Under rule 14(1) of the Upper Tribunal (Tribunal Procedure) Rules 2008 it is ORDERED that no person may disclose or publish any matter likely to lead to a member of the public identifying child E. This order does not apply to (a) the child’s parents, (b) any person to whom any parent discloses such a matter or who learns of it through parental publication (and this includes any onward disclosure or publication), (c) any person exercising statutory (including judicial) functions in relation E.
REASONS FOR DECISION
Introduction
I am sure this was an especially challenging case for the Special Educational Needs Tribunal for Wales (SENTW). Parents could not agree on which of two suitable maintained schools should be named in their child’s statement of Special Educational Needs (SEN). The SENTW decided that, in selecting a school, the question whether one would provide a better education than the other was not relevant. I decide that was an error of law.

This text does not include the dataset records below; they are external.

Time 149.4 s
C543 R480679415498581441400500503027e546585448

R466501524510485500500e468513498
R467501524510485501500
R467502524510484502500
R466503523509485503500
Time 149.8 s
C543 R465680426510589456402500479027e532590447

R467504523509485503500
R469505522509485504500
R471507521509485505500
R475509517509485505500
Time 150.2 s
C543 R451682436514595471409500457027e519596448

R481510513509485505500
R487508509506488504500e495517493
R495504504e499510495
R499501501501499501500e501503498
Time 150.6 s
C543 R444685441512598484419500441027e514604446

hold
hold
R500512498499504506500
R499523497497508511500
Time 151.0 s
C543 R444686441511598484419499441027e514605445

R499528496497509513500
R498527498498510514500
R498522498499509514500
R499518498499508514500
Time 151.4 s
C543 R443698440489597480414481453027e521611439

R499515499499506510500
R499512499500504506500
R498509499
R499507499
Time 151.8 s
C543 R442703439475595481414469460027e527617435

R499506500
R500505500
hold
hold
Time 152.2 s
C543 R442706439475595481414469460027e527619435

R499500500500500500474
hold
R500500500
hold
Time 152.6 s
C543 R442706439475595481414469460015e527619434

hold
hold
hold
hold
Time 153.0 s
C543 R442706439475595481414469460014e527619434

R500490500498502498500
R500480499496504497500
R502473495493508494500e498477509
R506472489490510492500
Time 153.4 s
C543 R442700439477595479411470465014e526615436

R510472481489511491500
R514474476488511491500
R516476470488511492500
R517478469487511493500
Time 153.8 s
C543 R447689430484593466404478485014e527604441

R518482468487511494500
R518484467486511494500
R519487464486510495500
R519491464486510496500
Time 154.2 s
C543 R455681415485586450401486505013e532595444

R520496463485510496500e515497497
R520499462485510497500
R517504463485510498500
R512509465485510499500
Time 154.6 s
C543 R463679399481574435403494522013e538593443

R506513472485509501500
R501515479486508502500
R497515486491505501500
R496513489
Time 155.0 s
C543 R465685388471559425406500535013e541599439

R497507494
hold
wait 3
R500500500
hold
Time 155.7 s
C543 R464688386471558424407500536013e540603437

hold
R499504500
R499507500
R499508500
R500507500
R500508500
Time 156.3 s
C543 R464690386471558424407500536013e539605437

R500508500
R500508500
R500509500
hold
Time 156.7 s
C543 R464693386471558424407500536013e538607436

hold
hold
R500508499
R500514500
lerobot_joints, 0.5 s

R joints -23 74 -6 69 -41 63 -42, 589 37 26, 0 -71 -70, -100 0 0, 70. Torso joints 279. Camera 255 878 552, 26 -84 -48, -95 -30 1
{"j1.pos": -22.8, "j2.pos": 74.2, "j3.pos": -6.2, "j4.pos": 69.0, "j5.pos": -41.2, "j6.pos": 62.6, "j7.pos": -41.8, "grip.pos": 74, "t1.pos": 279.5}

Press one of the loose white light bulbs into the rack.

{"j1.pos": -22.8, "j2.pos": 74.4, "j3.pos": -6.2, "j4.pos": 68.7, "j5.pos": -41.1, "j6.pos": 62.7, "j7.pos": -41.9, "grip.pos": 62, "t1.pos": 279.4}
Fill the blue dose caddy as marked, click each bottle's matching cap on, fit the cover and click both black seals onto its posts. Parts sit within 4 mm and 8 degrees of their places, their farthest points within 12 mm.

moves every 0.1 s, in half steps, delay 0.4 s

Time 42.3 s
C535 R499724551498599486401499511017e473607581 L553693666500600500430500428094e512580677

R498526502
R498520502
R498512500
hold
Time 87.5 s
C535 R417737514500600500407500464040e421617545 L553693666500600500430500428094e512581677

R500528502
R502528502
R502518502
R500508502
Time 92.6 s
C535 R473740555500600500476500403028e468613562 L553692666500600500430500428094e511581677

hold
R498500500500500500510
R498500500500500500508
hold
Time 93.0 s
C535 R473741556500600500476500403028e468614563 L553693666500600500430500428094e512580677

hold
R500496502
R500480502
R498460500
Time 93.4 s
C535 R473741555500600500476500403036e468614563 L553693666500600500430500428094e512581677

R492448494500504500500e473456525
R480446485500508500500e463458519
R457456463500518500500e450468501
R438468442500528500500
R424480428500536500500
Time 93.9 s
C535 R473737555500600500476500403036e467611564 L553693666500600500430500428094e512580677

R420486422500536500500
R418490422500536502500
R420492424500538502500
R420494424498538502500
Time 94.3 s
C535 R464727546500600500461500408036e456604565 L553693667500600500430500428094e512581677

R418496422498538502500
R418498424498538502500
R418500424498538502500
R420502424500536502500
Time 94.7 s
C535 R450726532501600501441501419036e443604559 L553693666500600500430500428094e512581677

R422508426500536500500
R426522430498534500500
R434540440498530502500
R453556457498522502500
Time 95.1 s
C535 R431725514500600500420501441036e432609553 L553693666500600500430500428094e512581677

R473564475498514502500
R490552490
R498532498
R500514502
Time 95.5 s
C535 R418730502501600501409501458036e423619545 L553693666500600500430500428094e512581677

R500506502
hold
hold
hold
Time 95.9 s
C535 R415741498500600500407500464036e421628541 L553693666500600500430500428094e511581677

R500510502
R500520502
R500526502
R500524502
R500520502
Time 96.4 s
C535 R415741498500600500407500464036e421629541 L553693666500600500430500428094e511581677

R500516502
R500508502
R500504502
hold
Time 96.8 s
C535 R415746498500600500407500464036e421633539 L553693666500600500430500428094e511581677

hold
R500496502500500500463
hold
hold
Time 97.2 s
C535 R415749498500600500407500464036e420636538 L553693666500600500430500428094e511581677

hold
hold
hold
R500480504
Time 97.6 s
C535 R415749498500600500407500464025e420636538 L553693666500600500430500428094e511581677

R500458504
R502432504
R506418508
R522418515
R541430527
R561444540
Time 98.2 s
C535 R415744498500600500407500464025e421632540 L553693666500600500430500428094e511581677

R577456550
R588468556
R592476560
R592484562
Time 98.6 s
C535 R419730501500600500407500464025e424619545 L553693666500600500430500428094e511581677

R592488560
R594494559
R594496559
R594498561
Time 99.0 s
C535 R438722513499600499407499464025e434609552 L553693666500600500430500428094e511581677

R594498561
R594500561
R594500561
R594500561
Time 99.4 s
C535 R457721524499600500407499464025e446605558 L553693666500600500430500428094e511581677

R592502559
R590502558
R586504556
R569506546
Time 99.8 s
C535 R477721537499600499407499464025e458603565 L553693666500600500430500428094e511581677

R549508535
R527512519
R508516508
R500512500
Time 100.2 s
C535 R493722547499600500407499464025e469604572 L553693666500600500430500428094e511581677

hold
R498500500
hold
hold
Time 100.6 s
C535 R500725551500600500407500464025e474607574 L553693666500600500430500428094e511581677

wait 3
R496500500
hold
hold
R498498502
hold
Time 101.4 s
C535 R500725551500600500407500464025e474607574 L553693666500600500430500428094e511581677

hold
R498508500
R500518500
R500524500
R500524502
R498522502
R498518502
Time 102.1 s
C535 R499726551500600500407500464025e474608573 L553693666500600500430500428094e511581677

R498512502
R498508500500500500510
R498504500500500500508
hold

These reasons give some general guidance to tribunals about dealing with cases where parents cannot agree on the maintained school to be specified in their child’s statement of SEN. In particular, a type of school might appropriately be specified rather than a particular school. I also consider what role concurrent family court proceedings might play in the resolution of these disputes. I identify certain considerations tribunals might usefully take into account if they are considering adjourning so that an underlying parental responsibility dispute may be put before the family court.
Background
The Upper Tribunal permission hearing
Mr S appealed to the SENTW against the contents of a statement of SEN prepared for his daughter E by Denbighshire County Council. SENTW dismissed the appeal. Mr S applied to the Upper Tribunal for permission to appeal against SENTW’s decision.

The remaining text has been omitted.